A perceção e os relatos que vamos tendo é que a positividade é grande, porque são as pessoas que já apresentam sintomas que mais se dirigem às farmácias para efetuar o teste”, afirmou Ema Paulino. De acordo com a farmacêutica, a ANF já apresentou a disponibilidade para voltar a fazer testes gratuitos à população portuguesa, seja através do regresso da modalidade de comparticipação pelo Serviço Nacional de Saúde, ou através do sistema em vigor de prescrição pela linha SNS 24.

“Nós já manifestámos a nossa disponibilidade para podermos, novamente, proporcionar testes gratuitos nas farmácias”, adiantou Ema Paulino, ao salientar que uma das possibilidades é fazer o teste “às pessoas que vêm já com essa referenciação do seu médico quer da linha SNS 24″.”Ainda não temos resposta final se será uma solução a avançar ou não”, disse.

Os testes de despiste da covid-19 realizados nas farmácias e nos laboratórios deixaram de ser gratuitos a partir deste mês, anunciou o Ministério da Saúde no final de abril, que alegou a “evolução positiva da situação epidemiológica de covid-19 em Portugal e a capacidade de resposta do Serviço Nacional de Saúde”.

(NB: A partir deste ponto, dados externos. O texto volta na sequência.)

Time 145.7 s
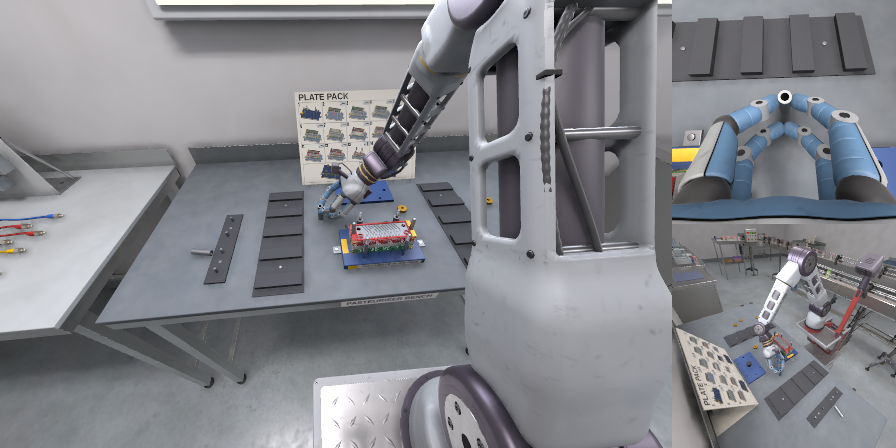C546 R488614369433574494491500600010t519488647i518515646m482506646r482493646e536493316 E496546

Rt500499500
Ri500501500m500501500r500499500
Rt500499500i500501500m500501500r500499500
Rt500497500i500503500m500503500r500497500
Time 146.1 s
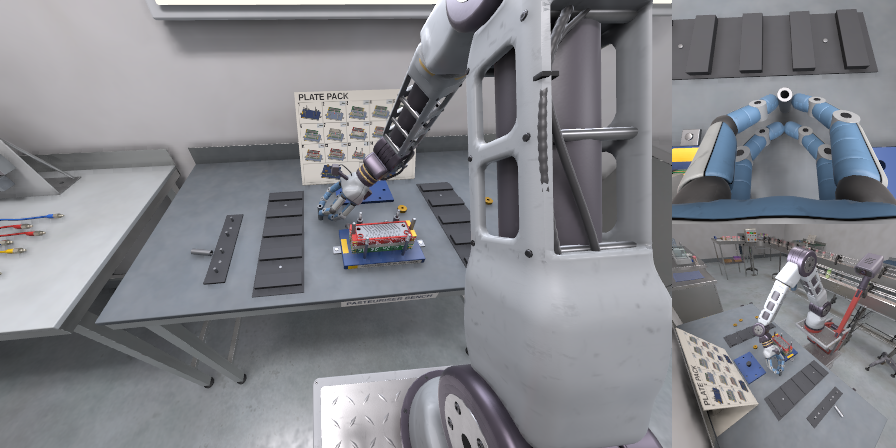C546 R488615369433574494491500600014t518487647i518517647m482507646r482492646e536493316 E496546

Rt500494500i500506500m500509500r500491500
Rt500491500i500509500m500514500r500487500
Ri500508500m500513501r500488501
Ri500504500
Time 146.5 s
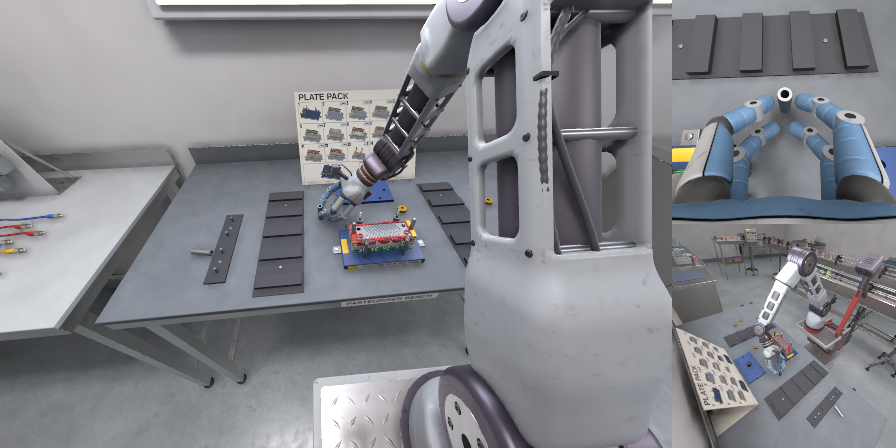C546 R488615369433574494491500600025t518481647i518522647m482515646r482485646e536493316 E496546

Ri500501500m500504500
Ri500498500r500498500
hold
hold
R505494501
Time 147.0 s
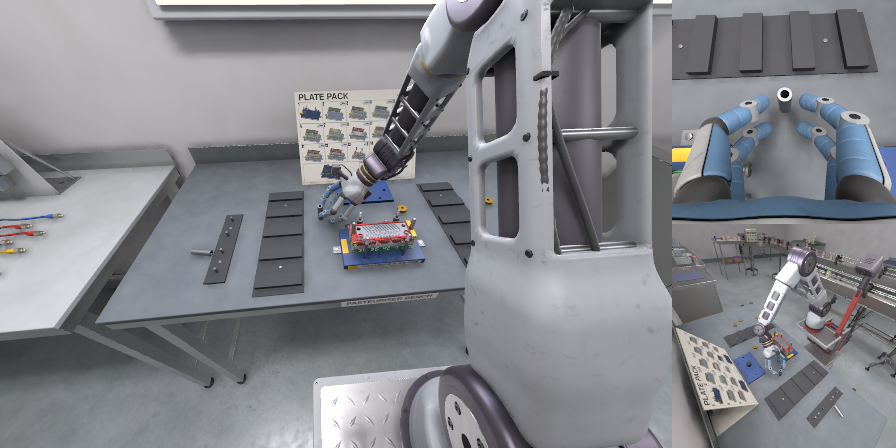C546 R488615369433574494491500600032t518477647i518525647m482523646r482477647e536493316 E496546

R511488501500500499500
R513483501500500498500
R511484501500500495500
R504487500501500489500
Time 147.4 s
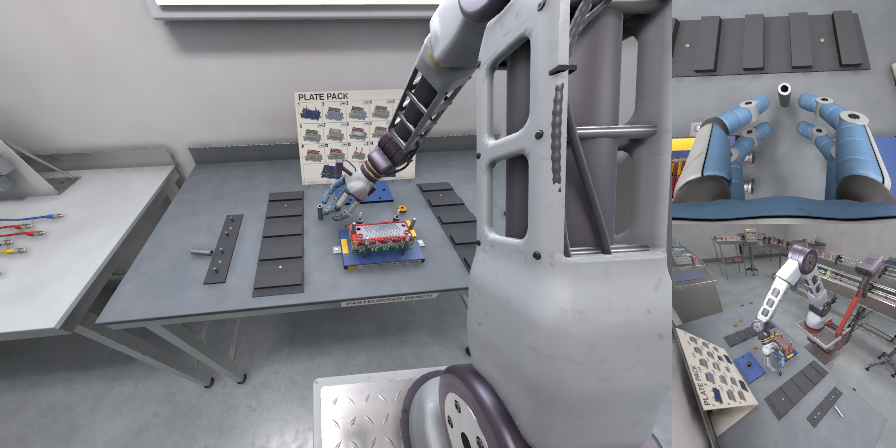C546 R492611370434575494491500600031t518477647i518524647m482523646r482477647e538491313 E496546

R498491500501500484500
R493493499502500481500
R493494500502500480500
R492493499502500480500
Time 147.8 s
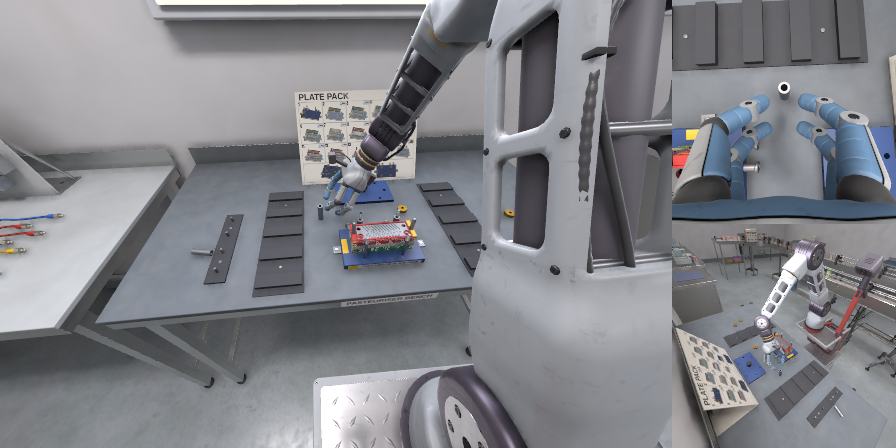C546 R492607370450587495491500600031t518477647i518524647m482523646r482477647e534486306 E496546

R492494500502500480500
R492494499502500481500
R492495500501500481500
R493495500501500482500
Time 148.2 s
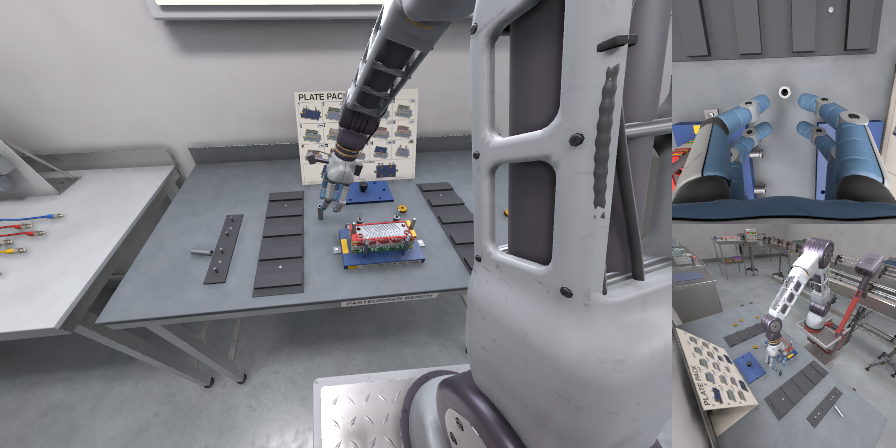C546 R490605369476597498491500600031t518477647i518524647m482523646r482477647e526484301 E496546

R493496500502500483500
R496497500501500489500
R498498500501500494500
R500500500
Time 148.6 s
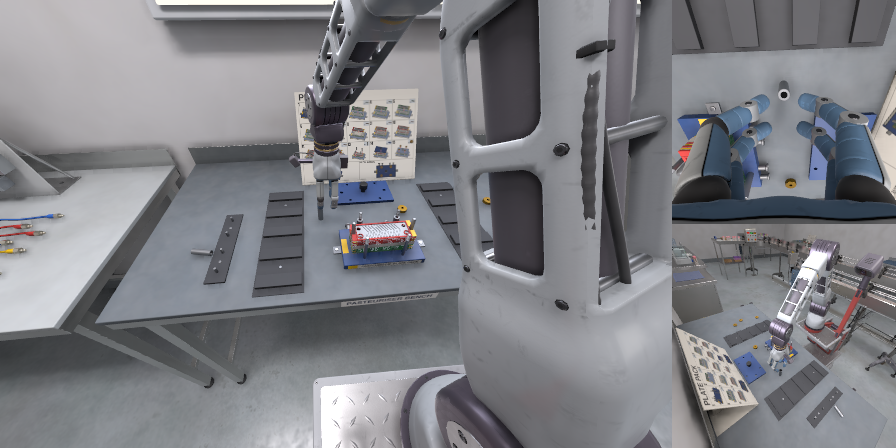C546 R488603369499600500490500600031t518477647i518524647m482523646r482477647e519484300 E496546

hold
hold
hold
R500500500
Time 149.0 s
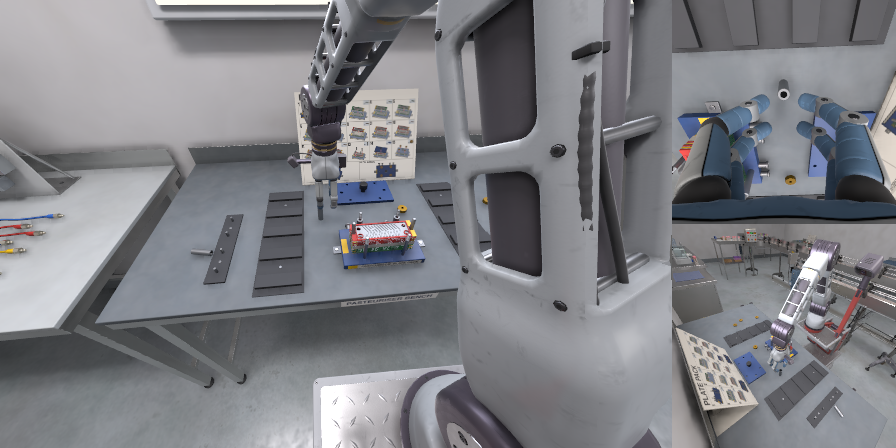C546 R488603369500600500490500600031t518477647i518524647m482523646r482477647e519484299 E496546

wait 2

De acordo com os dados do Ministério disponibilizados à Lusa, os cerca de 8,1 milhões de testes gratuitos, feitos ao abrigo deste regime excecional que terminou no último dia de abril, representaram uma comparticipação de mais de 118 milhões de euros.

Os TRAg começaram a ser comparticipados a 10 euros e depois a 15 euros e agora são de preço livre, dentro de intervalos determinados. De acordo com o relatório da Direção-Geral da Saúde (DGS) e do Instituto Nacional de Saúde Doutor Ricardo Jorge (INSA) sobre a situação da pandemia em Portugal divulgado na sexta-feira, a proporção de testes positivos para SARS-CoV-2, entre 26 de abril e 02 de maio, foi de 26,7%, muito superior ao limiar dos 4% e com tendência crescente.

Covid-19: 21 internados no hospital de Famalicão

Segundo informações recolhidas por CIDADE HOJE, o hospital de Famalicão regista esta quarta-feira 21 internados com covid-19 «e a tendência é para subir», informa fonte hospitalar.

A maioria dos internados têm outras patologias associadas.

Recorde que Portugal tem registado um aumento de casos diários de covid-19, sendo que esta segunda-feira atingiu quase 34 mil casos. Os dados das autoridades de saúde indicam que desde 8 de fevereiro que não se contavam tantos novos casos de SARS-CoV-2 e que o número agora alcançado, num único dia, só tinha sido ultrapassado durante a chamada quinta vaga, quando no final de janeiro houve dias com cerca de 65 mil casos.